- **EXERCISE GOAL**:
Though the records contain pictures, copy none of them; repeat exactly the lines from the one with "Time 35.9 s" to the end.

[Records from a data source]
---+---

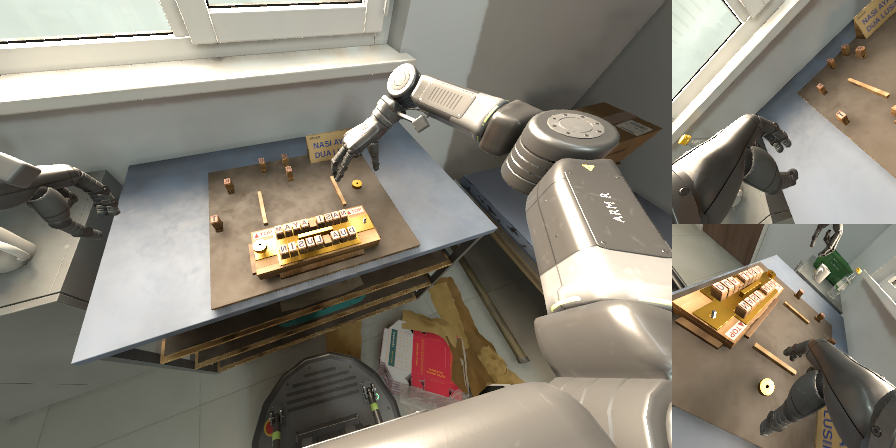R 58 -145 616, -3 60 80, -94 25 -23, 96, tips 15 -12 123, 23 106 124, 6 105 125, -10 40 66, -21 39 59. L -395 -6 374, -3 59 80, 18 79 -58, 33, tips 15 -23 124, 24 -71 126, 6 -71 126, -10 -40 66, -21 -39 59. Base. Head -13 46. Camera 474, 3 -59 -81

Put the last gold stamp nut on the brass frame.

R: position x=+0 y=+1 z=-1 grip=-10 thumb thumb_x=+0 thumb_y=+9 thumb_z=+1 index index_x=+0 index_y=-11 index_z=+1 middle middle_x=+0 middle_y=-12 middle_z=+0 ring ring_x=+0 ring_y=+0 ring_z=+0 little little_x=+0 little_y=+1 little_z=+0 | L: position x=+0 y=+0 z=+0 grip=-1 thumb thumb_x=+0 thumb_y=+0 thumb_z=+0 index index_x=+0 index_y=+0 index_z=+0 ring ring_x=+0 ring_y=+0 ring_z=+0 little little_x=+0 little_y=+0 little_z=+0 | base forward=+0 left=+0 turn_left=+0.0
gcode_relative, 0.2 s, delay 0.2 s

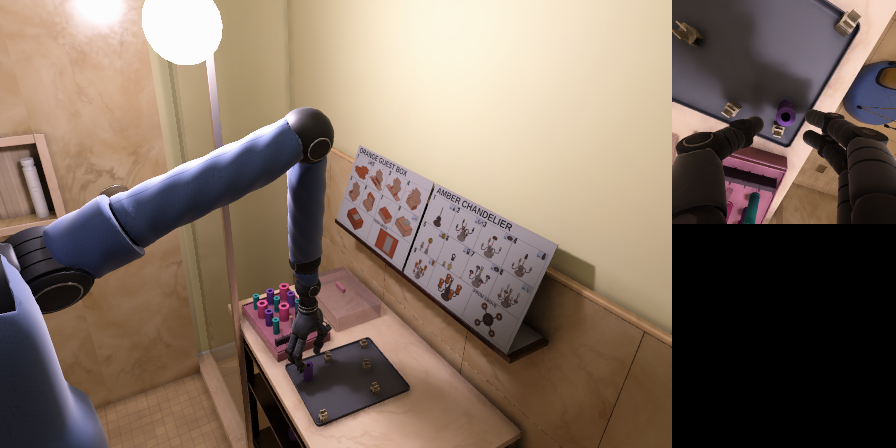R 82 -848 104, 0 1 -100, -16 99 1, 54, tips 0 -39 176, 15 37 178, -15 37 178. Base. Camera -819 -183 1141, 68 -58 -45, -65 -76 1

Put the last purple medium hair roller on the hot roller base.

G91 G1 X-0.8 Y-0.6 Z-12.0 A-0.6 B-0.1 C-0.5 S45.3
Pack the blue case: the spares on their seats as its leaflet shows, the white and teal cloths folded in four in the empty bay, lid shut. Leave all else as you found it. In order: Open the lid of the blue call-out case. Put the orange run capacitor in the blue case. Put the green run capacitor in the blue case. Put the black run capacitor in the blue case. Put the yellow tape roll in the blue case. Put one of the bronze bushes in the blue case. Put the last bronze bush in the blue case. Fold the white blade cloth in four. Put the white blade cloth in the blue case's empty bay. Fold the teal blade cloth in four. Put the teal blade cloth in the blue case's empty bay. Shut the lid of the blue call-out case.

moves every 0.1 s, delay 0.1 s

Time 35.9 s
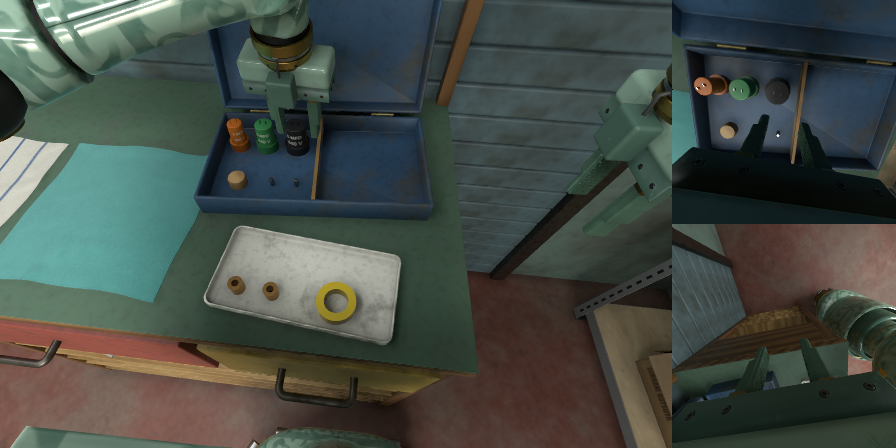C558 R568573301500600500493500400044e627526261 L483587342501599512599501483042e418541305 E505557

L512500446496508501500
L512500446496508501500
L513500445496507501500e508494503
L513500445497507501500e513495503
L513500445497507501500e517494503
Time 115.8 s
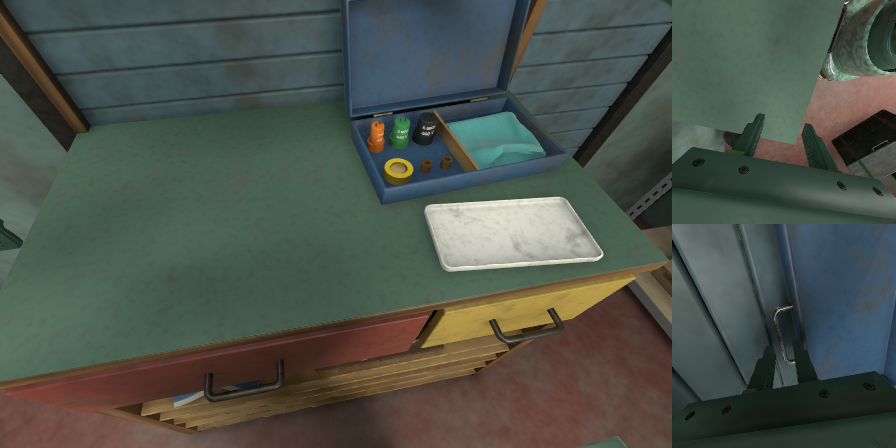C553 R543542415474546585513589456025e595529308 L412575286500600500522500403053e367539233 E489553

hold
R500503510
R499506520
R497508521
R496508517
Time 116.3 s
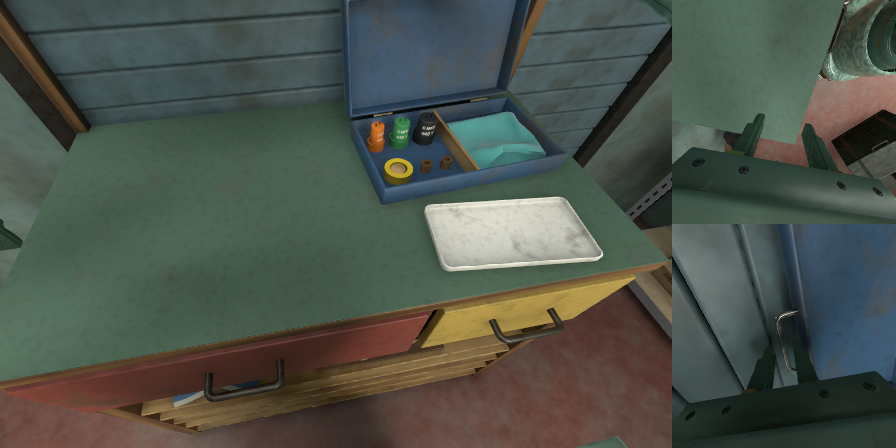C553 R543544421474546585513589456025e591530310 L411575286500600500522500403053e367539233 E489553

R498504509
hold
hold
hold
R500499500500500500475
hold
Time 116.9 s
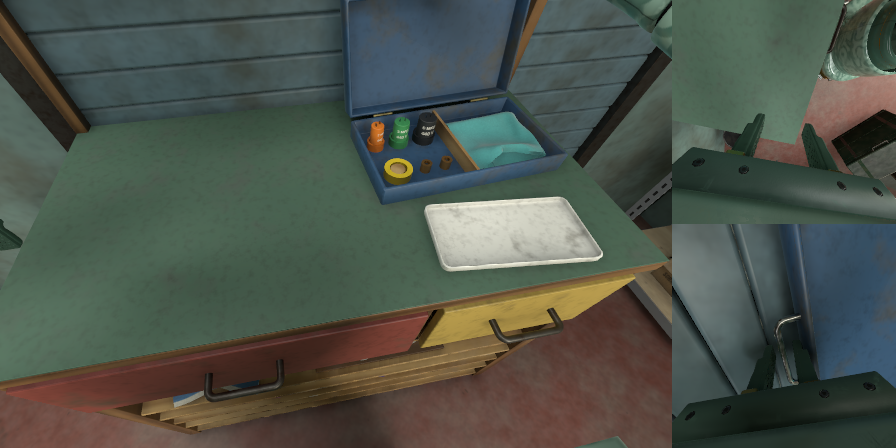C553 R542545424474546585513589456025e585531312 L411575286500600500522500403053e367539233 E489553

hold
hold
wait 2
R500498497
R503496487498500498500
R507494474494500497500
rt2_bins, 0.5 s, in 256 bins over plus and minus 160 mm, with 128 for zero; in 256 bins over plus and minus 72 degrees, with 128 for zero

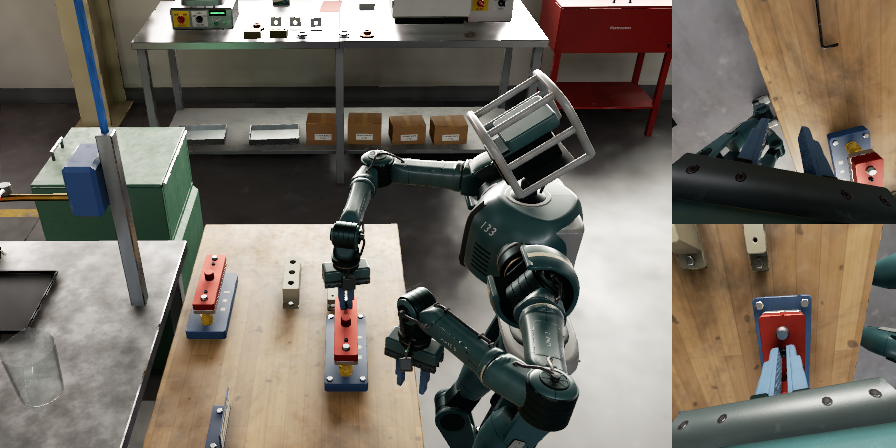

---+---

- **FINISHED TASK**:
Time 35.9 s
C558 R568573301500600500493500400044e627526261 L483587342501599512599501483042e418541305 E505557

L512500446496508501500
L512500446496508501500
L513500445496507501500e508494503
L513500445497507501500e513495503
L513500445497507501500e517494503
Time 115.8 s
C553 R543542415474546585513589456025e595529308 L412575286500600500522500403053e367539233 E489553

hold
R500503510
R499506520
R497508521
R496508517
Time 116.3 s
C553 R543544421474546585513589456025e591530310 L411575286500600500522500403053e367539233 E489553

R498504509
hold
hold
hold
R500499500500500500475
hold
Time 116.9 s
C553 R542545424474546585513589456025e585531312 L411575286500600500522500403053e367539233 E489553

hold
hold
wait 2
R500498497
R503496487498500498500
R507494474494500497500
rt2_bins, 0.5 s, in 256 bins over plus and minus 160 mm, with 128 for zero; in 256 bins over plus and minus 72 degrees, with 128 for zero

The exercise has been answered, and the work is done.